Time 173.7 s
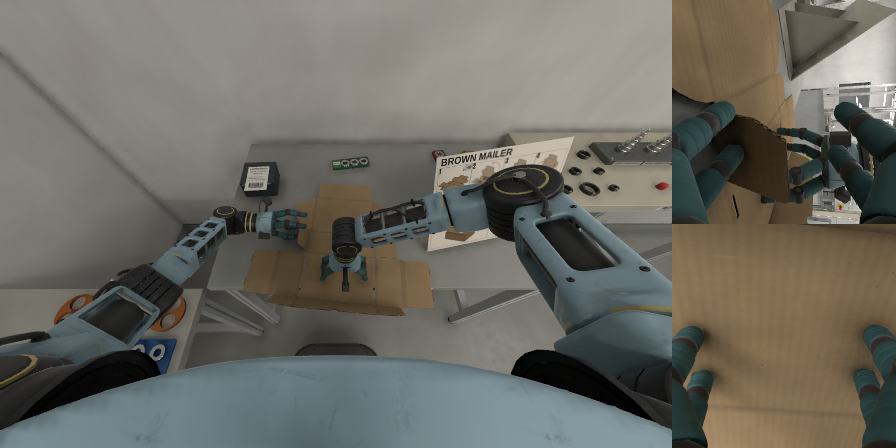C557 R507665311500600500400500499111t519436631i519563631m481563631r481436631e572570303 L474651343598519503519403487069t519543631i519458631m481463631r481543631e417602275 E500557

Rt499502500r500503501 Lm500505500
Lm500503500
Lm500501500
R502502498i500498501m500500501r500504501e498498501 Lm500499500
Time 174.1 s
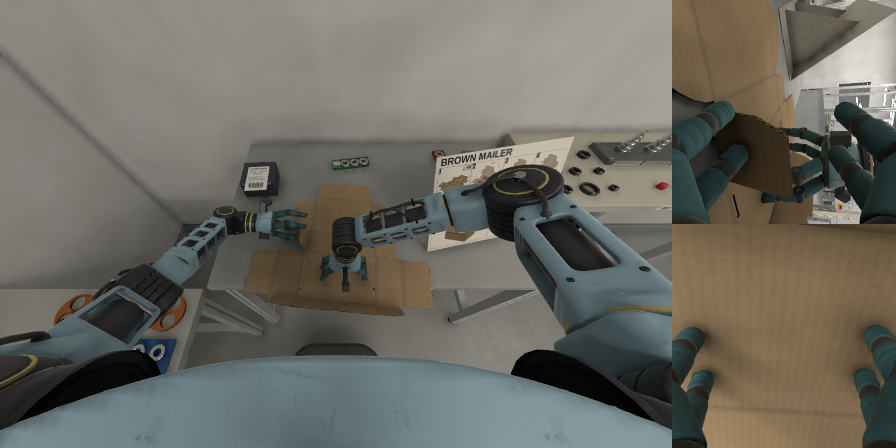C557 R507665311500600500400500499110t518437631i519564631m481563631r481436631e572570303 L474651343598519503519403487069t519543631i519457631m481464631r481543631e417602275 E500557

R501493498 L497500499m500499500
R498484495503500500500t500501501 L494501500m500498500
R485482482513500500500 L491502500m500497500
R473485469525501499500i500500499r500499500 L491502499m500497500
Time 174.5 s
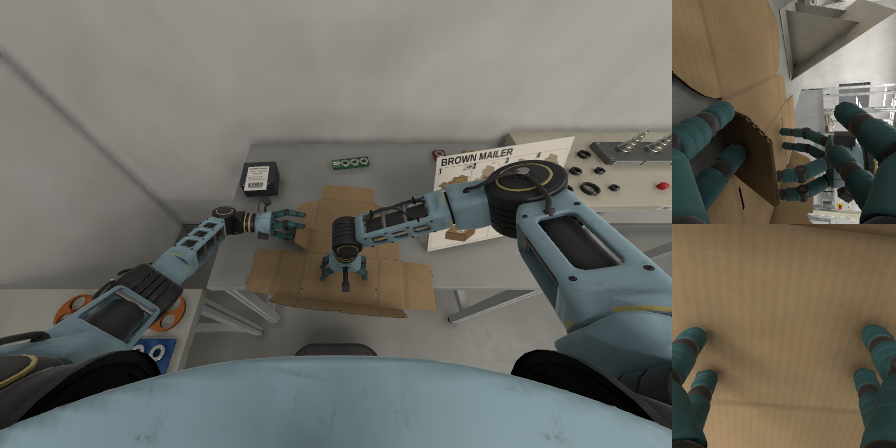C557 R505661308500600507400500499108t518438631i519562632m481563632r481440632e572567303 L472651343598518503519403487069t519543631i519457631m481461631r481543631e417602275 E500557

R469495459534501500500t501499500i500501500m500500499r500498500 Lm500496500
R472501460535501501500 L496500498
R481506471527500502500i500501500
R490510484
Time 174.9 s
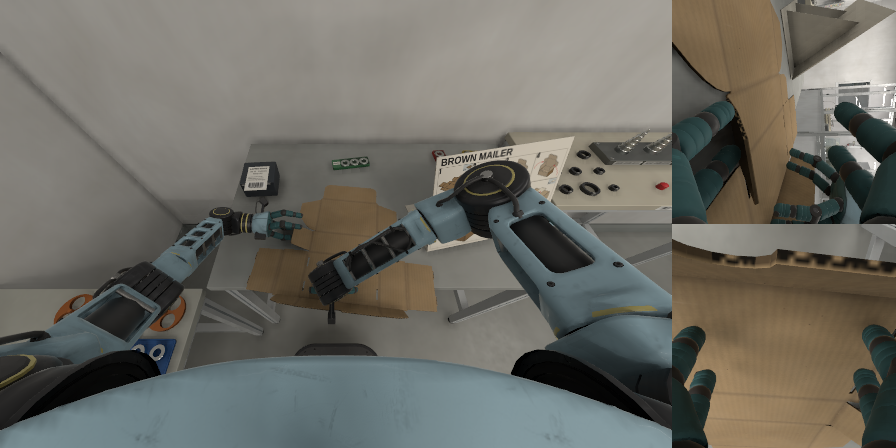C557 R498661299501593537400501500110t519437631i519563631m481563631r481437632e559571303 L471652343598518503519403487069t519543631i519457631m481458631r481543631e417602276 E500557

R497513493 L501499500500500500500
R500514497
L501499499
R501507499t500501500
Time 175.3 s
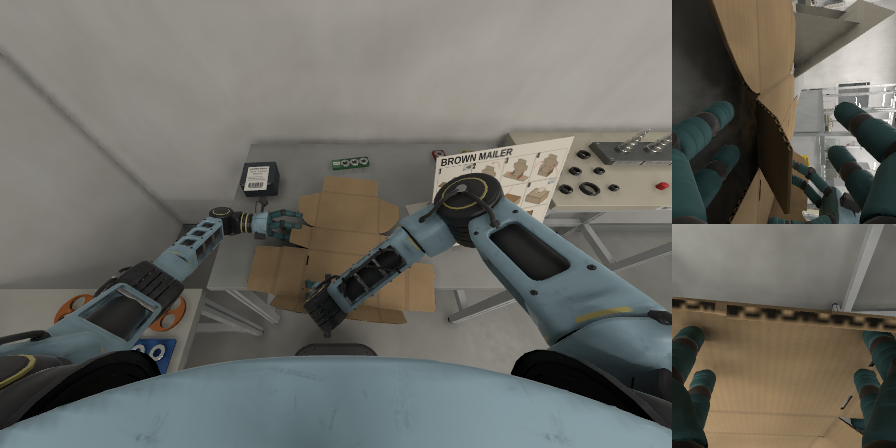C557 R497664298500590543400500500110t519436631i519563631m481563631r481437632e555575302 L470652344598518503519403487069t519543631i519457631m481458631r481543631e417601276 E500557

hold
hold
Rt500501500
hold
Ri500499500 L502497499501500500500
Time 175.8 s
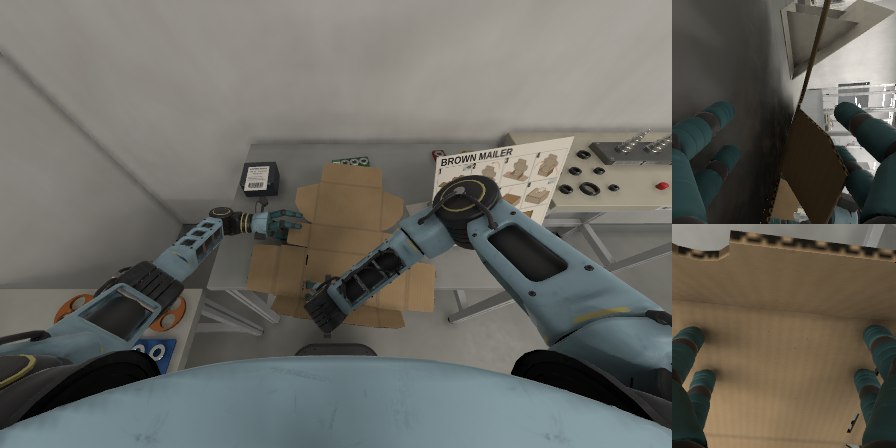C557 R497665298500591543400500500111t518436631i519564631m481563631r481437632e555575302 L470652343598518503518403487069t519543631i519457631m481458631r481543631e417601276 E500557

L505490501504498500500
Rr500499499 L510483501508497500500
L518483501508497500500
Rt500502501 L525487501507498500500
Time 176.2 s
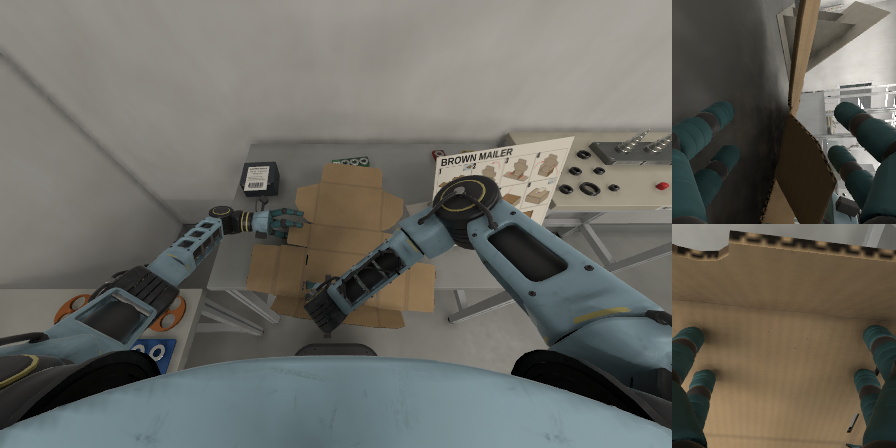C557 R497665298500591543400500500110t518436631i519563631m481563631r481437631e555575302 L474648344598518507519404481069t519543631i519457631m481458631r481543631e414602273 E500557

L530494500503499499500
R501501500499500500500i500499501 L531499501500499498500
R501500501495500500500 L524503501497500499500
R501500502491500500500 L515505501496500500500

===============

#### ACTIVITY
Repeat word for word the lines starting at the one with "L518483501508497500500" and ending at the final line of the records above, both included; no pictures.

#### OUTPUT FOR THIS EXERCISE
L518483501508497500500
Rt500502501 L525487501507498500500
Time 176.2 s
C557 R497665298500591543400500500110t518436631i519563631m481563631r481437631e555575302 L474648344598518507519404481069t519543631i519457631m481458631r481543631e414602273 E500557

L530494500503499499500
R501501500499500500500i500499501 L531499501500499498500
R501500501495500500500 L524503501497500499500
R501500502491500500500 L515505501496500500500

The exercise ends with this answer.